You can not select more than 25 topics Topics must start with a letter or number, can include dashes ('-') and can be up to 35 characters long.
Data-Science-For-Beginners/translations/de/5-Data-Science-In-Cloud/19-Azure/assignment.md

2.3 KiB

Data-Science-Projekt mit Azure ML SDK

Anweisungen

Wir haben gesehen, wie man die Azure ML-Plattform verwendet, um ein Modell mit dem Azure ML SDK zu trainieren, bereitzustellen und zu nutzen. Jetzt suchen Sie nach einigen Daten, die Sie verwenden könnten, um ein anderes Modell zu trainieren, bereitzustellen und zu nutzen. Sie können nach Datensätzen auf Kaggle und Azure Open Datasets suchen.

Bewertungskriterien

Vorbildlich Angemessen Verbesserungswürdig
Bei der AutoML-Konfiguration haben Sie die SDK-Dokumentation durchgesehen, um zu sehen, welche Parameter Sie verwenden könnten. Sie haben ein Training auf einem Datensatz mit AutoML unter Verwendung des Azure ML SDK durchgeführt und die Modellerklärungen überprüft. Sie haben das beste Modell bereitgestellt und konnten es über das Azure ML SDK nutzen. Sie haben ein Training auf einem Datensatz mit AutoML unter Verwendung des Azure ML SDK durchgeführt und die Modellerklärungen überprüft. Sie haben das beste Modell bereitgestellt und konnten es über das Azure ML SDK nutzen. Sie haben ein Training auf einem Datensatz mit AutoML unter Verwendung des Azure ML SDK durchgeführt.
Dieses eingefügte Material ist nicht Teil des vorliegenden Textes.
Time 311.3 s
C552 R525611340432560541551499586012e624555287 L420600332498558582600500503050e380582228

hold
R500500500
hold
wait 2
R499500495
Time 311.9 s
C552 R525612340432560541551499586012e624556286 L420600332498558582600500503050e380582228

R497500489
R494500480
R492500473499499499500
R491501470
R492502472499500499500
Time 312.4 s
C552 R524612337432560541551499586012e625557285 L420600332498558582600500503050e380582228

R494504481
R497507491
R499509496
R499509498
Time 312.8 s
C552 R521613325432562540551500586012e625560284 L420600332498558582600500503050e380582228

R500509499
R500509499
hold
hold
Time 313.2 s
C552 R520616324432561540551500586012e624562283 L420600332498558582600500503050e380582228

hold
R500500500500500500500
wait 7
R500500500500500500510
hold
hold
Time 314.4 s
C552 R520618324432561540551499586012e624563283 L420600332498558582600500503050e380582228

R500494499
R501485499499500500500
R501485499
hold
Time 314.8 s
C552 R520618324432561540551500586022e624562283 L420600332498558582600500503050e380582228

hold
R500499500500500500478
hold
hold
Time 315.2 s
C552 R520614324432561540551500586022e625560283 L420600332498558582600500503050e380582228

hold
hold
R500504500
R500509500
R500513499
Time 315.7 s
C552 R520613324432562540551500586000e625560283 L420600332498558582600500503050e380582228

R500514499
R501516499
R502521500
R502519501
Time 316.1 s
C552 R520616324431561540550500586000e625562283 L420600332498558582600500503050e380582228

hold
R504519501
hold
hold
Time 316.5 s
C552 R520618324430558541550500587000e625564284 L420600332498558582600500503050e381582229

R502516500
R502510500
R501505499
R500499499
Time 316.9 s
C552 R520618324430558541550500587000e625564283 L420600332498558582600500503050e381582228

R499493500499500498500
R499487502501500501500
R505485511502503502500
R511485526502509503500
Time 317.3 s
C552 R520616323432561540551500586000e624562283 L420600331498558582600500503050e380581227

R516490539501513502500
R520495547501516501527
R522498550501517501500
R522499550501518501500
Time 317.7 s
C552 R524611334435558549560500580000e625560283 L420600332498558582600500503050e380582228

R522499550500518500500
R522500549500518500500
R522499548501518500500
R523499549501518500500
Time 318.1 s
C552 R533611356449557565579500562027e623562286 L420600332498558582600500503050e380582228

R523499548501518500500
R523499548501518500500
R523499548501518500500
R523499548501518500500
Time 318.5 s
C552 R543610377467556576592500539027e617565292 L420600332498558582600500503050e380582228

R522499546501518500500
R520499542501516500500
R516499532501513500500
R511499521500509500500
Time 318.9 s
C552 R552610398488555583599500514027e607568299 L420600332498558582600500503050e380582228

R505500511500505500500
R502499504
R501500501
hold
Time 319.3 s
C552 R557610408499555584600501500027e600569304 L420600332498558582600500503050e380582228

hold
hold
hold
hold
Sie haben das beste Modell bereitgestellt und konnten es über das Azure ML SDK nutzen.

Haftungsausschluss:
Dieses Dokument wurde mit dem KI-Übersetzungsdienst Co-op Translator übersetzt. Obwohl wir uns um Genauigkeit bemühen, weisen wir darauf hin, dass automatisierte Übersetzungen Fehler oder Ungenauigkeiten enthalten können. Das Originaldokument in seiner ursprünglichen Sprache sollte als maßgebliche Quelle betrachtet werden. Für kritische Informationen wird eine professionelle menschliche Übersetzung empfohlen. Wir übernehmen keine Haftung für Missverständnisse oder Fehlinterpretationen, die sich aus der Nutzung dieser Übersetzung ergeben.